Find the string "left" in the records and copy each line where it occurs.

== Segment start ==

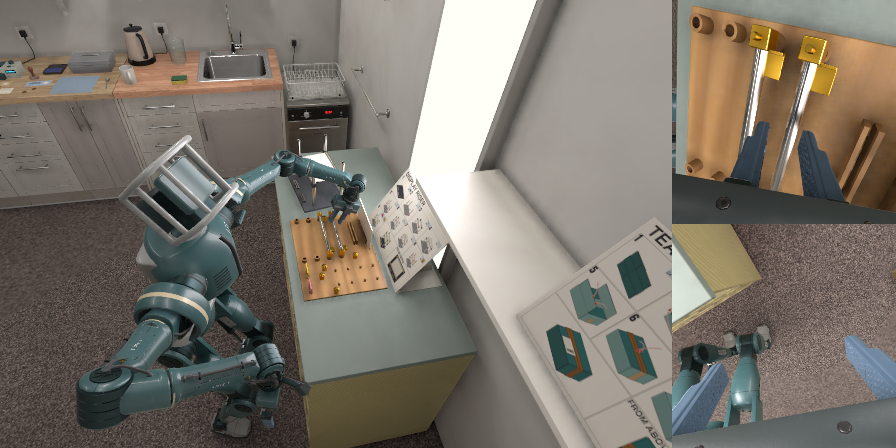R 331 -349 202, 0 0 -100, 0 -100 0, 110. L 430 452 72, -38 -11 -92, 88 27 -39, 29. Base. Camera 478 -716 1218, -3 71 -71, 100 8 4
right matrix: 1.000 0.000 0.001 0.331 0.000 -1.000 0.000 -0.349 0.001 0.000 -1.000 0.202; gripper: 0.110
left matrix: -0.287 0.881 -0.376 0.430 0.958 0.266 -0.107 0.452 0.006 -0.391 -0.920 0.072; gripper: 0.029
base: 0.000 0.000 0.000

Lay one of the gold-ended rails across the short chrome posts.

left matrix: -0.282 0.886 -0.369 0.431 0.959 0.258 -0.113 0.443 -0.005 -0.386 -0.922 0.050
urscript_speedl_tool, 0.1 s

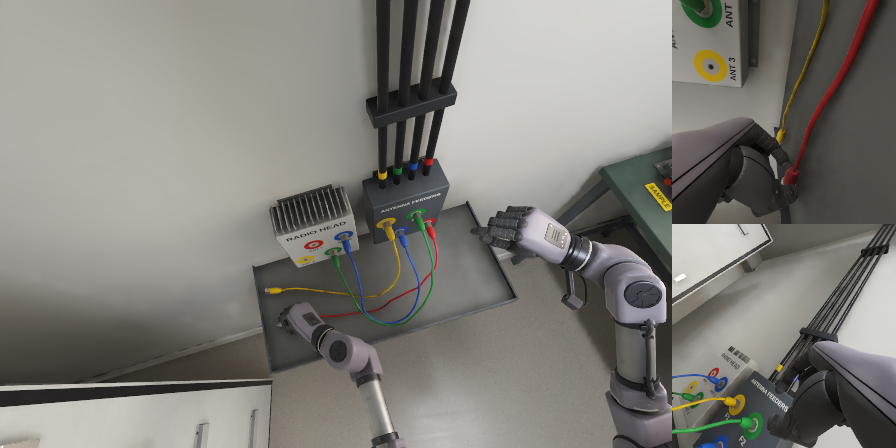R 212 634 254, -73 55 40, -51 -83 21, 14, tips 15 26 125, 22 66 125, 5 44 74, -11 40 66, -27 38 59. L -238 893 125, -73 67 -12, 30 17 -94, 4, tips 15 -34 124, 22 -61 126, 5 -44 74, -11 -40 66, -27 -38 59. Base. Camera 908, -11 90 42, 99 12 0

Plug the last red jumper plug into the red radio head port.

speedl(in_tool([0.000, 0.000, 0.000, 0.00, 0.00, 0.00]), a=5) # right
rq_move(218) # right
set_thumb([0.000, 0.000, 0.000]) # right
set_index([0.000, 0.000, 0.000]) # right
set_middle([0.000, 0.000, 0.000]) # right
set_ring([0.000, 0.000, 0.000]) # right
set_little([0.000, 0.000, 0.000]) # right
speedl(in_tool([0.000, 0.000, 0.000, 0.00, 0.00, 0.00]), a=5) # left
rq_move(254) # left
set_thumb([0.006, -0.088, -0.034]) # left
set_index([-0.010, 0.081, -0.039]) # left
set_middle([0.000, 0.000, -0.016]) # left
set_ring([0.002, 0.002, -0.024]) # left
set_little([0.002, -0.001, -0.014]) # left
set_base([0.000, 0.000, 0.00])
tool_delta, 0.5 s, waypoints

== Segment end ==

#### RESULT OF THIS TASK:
left matrix: -0.287 0.881 -0.376 0.430 0.958 0.266 -0.107 0.452 0.006 -0.391 -0.920 0.072; gripper: 0.029
left matrix: -0.282 0.886 -0.369 0.431 0.959 0.258 -0.113 0.443 -0.005 -0.386 -0.922 0.050
speedl(in_tool([0.000, 0.000, 0.000, 0.00, 0.00, 0.00]), a=5) # left
rq_move(254) # left
set_thumb([0.006, -0.088, -0.034]) # left
set_index([-0.010, 0.081, -0.039]) # left
set_middle([0.000, 0.000, -0.016]) # left
set_ring([0.002, 0.002, -0.024]) # left
set_little([0.002, -0.001, -0.014]) # left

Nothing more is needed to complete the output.